It is no more possible to define the notion of "information" under discussion here than to define "matter" or "energy".
There is a pseudo-definition wrongly attributed to Gregory Bateson, namely "Information is a difference that makes a difference", which might do credit to an advertising copy writer but lacks both substance and accuracy. I have criticised both the attribution and the definition here, and elsewhere:
(Bateson wrote something different, and much less sweeping.)
Instead, we have to develop a theory or collection of theories specifying what information can do in various contexts. A good theory will stimulate research of a type that leads to new discoveries including discoveries of new problems, new phenomena to be explained, and possibly also gaps or other deficiencies in the theory that need to be remedied.

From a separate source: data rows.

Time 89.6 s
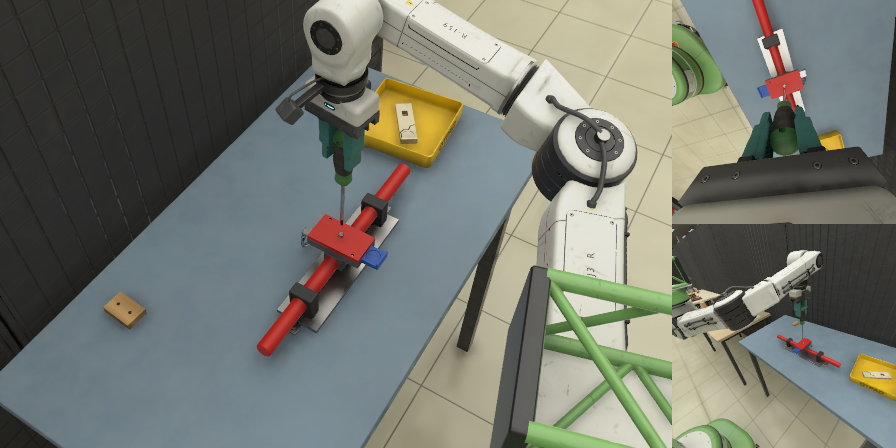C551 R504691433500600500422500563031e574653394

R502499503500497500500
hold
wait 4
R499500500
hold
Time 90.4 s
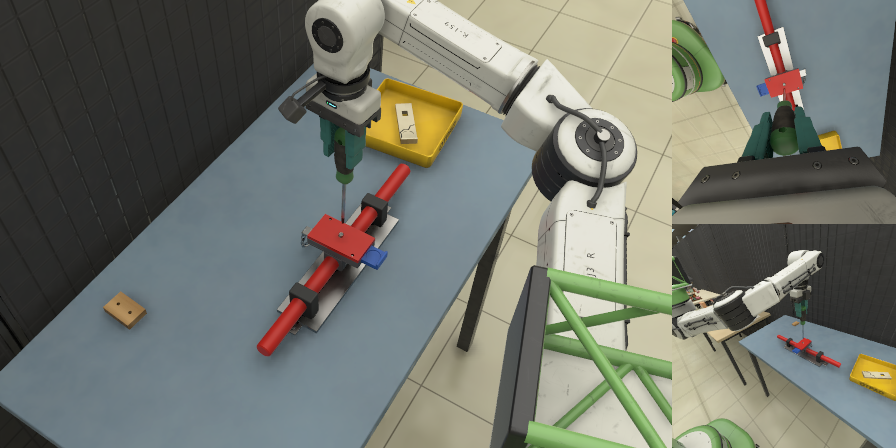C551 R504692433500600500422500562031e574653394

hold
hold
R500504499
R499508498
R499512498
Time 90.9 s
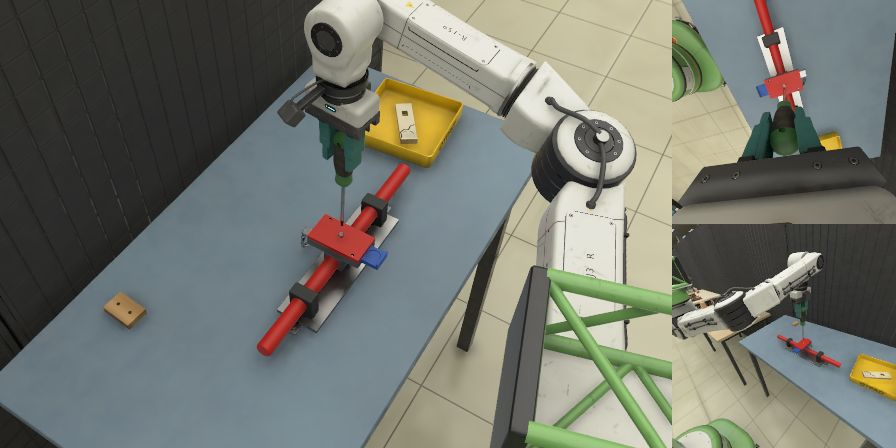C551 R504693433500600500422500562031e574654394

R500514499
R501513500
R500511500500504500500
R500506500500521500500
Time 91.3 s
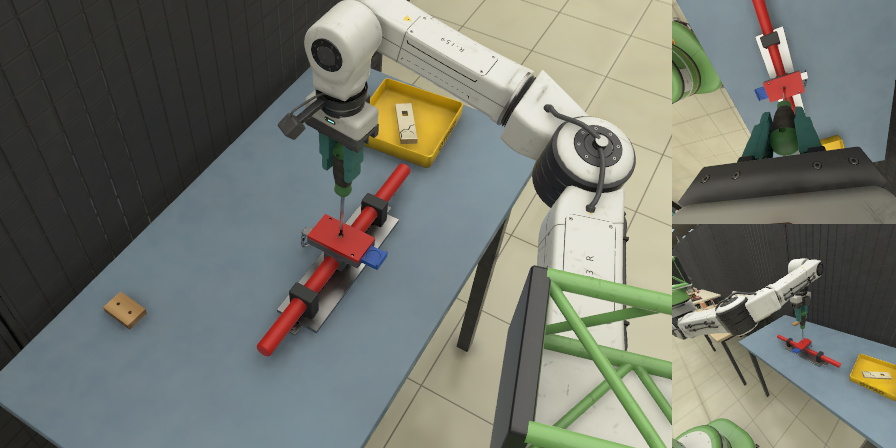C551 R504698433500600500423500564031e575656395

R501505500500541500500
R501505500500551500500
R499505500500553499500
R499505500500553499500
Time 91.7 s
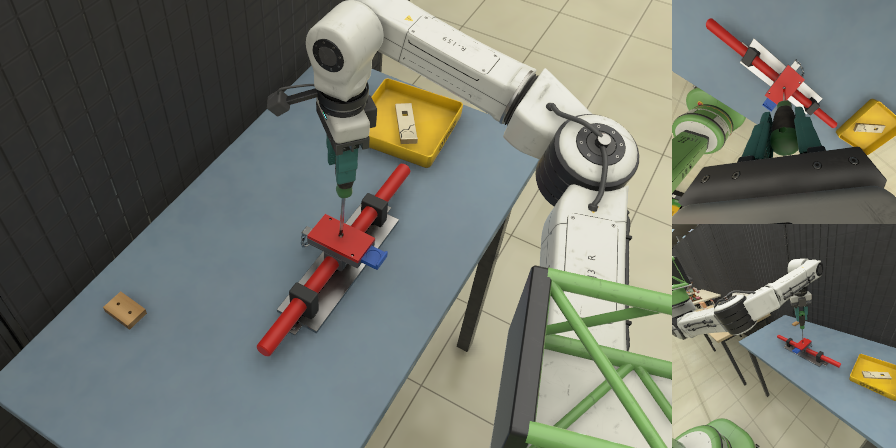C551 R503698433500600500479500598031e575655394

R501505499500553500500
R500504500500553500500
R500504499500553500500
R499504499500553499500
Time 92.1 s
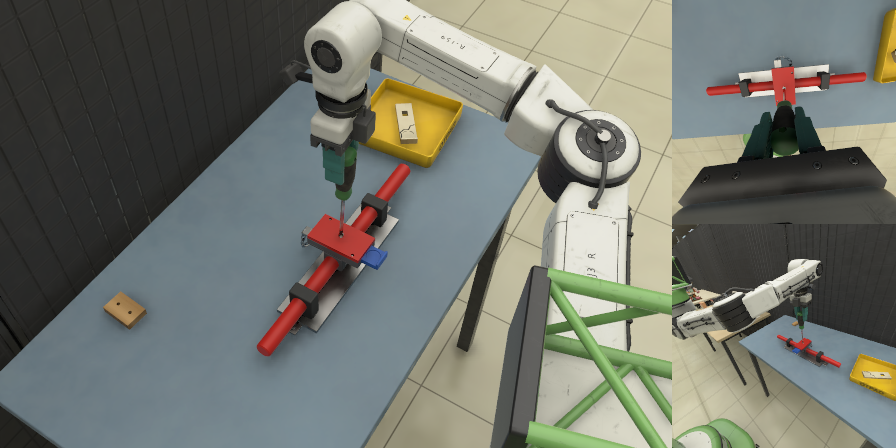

In short we need a concept of "information" that plays a key role in a progressive scientific research programme -- contrasted with degenerating research programmes by Lakatos (1980).

Moreover concepts implicitly defined by a complex theory can survive minor changes in the theory, which makes it possible to say, for example, that we have found a new more accurate way of measuring the charge on an electron: the measurement method can change while the role of the concept in the theory (in this case "charge on an electron") is mostly preserved. The theory implicitly defines the concept. A change in the theory may amount to a relatively minor change in the concept, which would not be the case if the concept were defined by a method of detection or measurement. The concepts of "matter", "energy", "location", "speed", "space" and "time", received a bigger battering at the hands of Einstein around a hundred years ago.

Similarly a good theory about the role(s) of information in the world will implicitly define the concept of "information" as explained in Sloman, 2011. There are many different kinds of information with slightly different roles, not discussed here.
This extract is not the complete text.